Secção dos inéditos revelados agora estavam com seu parceiro Ezequiel Neves, morto em 2010. Mas não só —enquanto organizavam o livro de fotos, Nunes Mello e Lucinha receberam escritos que Cazuza foi deixando com amigos e parceiros.

É o caso de “[Ao Serginho]”, texto romântico escrito num caderno escolar de Sergio Dias Maciel, namorado de Cazuza entre 1981 e 1986. Também de “Pobreza”, que o compositor fez em 1980 para Léo Jaime que, sem verba, ia à morada de Cazuza almoçar, e era chamado de “pobreza” pelo companheiro.

“Léo foi o grande inventor do Cazuza”, diz Lucinha. “Não sabia nem que ele cantava nem que tocava violão. O Léo que falou ‘você canta muito muito’, mas Cazuza dizia ‘não posso, meu pai é o maior nome da indústria fonográfica brasileira, vão pensar o que de mim?’ Sempre teve esse receio. Léo foi convidado para integrar o Barão Vermelho, disse que não iria, mas indicou o companheiro.”

Lucinha conta que Cazuza dizia ter vergonha de ter o pai rico, mas diz que essa exigência privilegiada não caiu do firmamento. “O pai dele era divulgador de discos —botava o disco debaixo do braço, pegava o bonde e pedia para tocar nas rádios do núcleo.

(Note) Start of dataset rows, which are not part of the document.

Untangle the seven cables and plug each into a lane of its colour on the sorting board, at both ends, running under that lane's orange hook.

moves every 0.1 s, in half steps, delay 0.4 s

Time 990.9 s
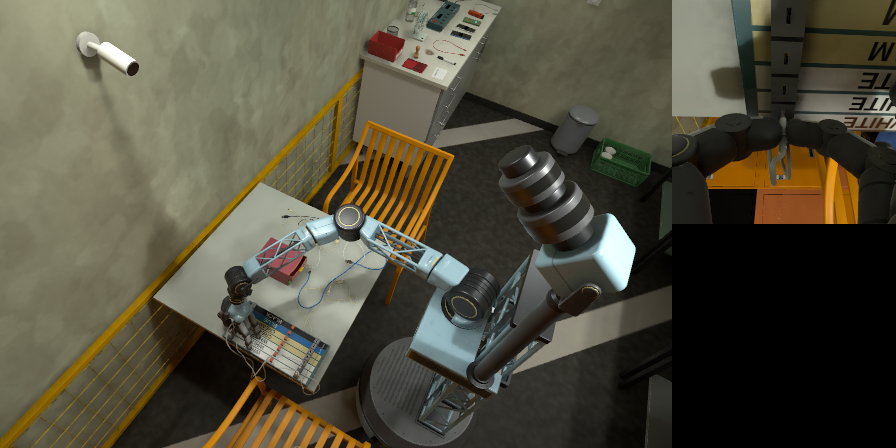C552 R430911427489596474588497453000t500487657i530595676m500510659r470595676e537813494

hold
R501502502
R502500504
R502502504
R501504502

A gente morava num quarto e sala, aí quando o João fundou a Som Livre, foi sucesso já no primeiro ano.”

Mas, segundo a mãe, Cazuza “nasceu em causa esplêndido” no quesito música popular brasileira. De Elis Regina a Novos Baianos, quase todos os gigantes da MPB frequentavam a morada dos Araújo quando o fruto de Lucinha ainda não tinha despertado sua veia músico.

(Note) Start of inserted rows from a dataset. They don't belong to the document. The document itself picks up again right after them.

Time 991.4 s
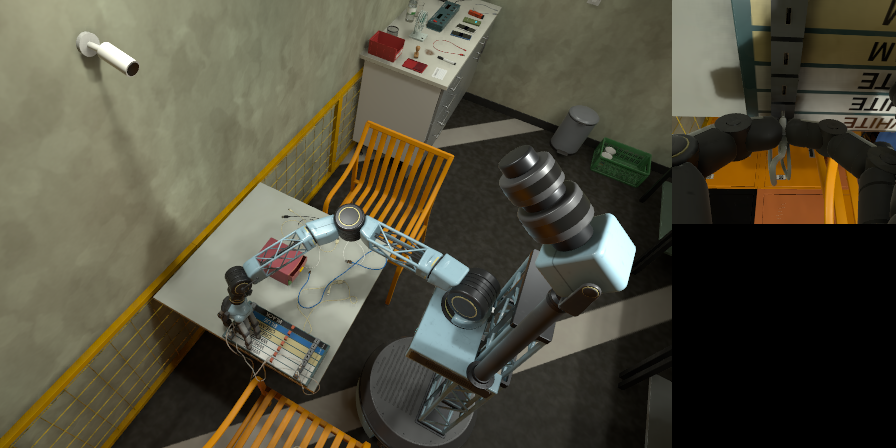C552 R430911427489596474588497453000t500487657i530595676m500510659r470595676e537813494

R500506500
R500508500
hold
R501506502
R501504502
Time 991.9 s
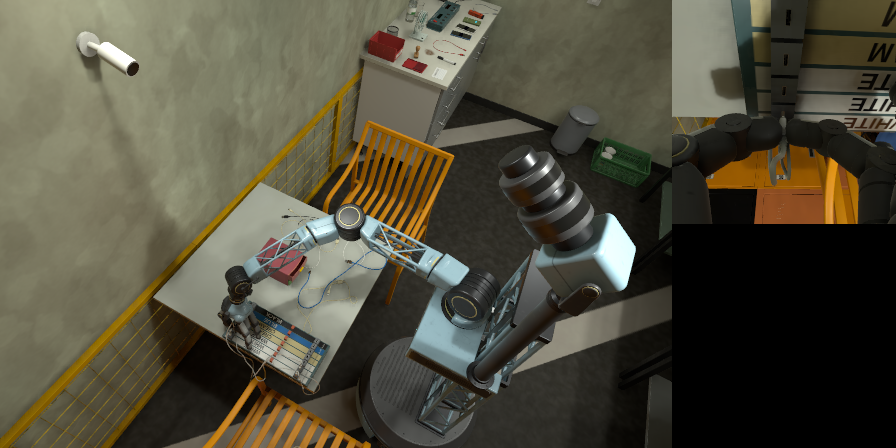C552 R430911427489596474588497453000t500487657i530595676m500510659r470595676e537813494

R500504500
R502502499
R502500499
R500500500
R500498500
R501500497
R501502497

Antes e durante esse processo de se admitir músico, Cazuza estava escrevendo. Sua obra é, porquê diz o título do poema, um trabalho em progresso. Em “Meu Lance é Trova”, é provável escoltar as versões alternativas de canções famosas. Há três de “Um Dia na Vida” e duas de “Exagerado”, “Ideologia” e “Eu Queria ter Uma Petardo”, por exemplo.

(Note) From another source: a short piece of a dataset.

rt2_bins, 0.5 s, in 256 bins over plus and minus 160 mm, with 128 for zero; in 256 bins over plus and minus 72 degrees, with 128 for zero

“Quando ele começa a fazer canções, aí é que vira uma coisa mais estruturada”, diz Nunes Mello. “Em ‘Exagerado’, por exemplo, ele corta versos. Em outras versões de músicas, ele recupera alguns versos.”

O livro traz, além dos 27 poemas inéditos, explicações mais completas sobre o contexto de cada um deles. É uma atualização de “Preciso Proferir Que te Senhor”, lançado em 2001, mas também uma expansão do entendimento de Cazuza porquê redactor —o “poeta do rock”, porquê ele ficou sabido, talvez fosse ainda mais poeta do que roqueiro.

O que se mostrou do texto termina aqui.